甘い空気がこそばゆい。
私はそのような雰囲気が苦手。
「お義母さんから聞いたの? あれは、柏木店長がしつこかったから、離れて欲しいと言った言葉で⋯⋯」
自分の口を塞いでしまいたい。
どうして私はこんなに可愛くないのだろう。
ルリさんなら、絶対もっと上手いこと言って彼を虜にする。
彼を手放せないと思いながらも、生意気で可愛げもない自分に辟易としていた。
一樹が私の目をじっと見ている。
彼は私の夫で家族なのに、なぜこんなに私は緊張して鼓動が早くなっているのだろう。
「私、しつこい男って嫌い。柏木店長も親切に見えたけど、どうして今も私に声を掛けてくるのか意味不明。男ってなんで、あんなに粘着質なんだろう」
私の言葉に一樹が目を丸くする。
「それは、瑠璃が魅力的だからだよ。もしかして、俺もしつこいって思われてる?」
私を抱きしめる力を強める一樹。
私はますます緊張した。
「しつこいだなんて⋯⋯私はもっと一樹に執着して欲しいくらいだよ」
「執着し過ぎなくらいしてると思うけど、もっとしても良いの?」
「いいよ。
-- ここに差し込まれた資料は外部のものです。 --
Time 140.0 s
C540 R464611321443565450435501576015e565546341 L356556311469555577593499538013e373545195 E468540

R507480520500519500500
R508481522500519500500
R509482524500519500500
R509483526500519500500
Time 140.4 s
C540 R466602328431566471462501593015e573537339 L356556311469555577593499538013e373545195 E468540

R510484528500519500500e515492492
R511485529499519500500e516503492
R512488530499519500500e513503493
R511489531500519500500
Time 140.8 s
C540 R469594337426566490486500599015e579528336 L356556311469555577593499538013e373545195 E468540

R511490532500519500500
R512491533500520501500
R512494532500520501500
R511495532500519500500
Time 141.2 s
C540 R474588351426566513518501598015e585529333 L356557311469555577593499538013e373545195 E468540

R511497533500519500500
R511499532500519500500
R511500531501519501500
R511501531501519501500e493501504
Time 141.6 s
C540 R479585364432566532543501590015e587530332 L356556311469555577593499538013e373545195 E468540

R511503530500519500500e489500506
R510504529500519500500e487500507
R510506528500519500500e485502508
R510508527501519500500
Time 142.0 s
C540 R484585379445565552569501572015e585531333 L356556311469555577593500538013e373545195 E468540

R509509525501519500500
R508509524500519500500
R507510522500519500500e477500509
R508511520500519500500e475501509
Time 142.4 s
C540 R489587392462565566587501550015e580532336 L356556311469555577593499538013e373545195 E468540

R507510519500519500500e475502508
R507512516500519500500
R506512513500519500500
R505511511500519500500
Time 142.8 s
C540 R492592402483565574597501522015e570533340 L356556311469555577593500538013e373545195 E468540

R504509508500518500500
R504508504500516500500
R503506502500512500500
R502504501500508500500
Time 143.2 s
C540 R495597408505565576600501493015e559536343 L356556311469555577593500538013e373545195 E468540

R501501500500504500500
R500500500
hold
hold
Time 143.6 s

私だって、他の子と食事行かないで欲しいとか言ってる訳だし」
考えて見れば私の要望は彼を縛っている。
仕事上、彼が誘いを断り続ければ付き合いが悪いと悪評がたつかもしれない。
一樹が私の頬を両手で覆いキスをしてくる。
私はそれに必死で応える。恋人期間を終え、夫婦になってもこんなに愛は熱烈に続くものなのだろうか。
「一樹? 私、不安なの」
私は激しいキスの合間に彼に不安を吐露した。
「不安? 俺も不安だよ。いつも瑠璃を誰かに取られるかもしれないって思ってる」
一樹の不安は私と全く同じ。
女性に囲まれる職場。一樹は非常にモテる男だと私が一番よく知っている。
「私も一樹を取られそうで怖い。他の女の子と食事に行かないで欲しいなんて言って私の事を重く思ってたりしない?」
パイロットにコーパイに群がる複数の若いCA。
既婚だと分かっていても、一樹に惹かれる女の子はいる。
私のような干からびた女でさえ彼を好きになったのだ。
「そんな事考えてたの? 俺が他の女に靡くなんて天地がひっくり返ってもあり得ないよ。それくらい瑠璃に夢中なんだ」
私をバックハグしている彼の表情が気になった。
どんな表情でこんな恥ずかしい程の溺愛宣言をしているのだろう。
チラリと後ろを見て覗き見た彼は目を瞑っていて、ホッとした。
長いまつ毛に彩ろられた瞳と目が合ってしまったら、ドキドキして卒倒してたかもしれない。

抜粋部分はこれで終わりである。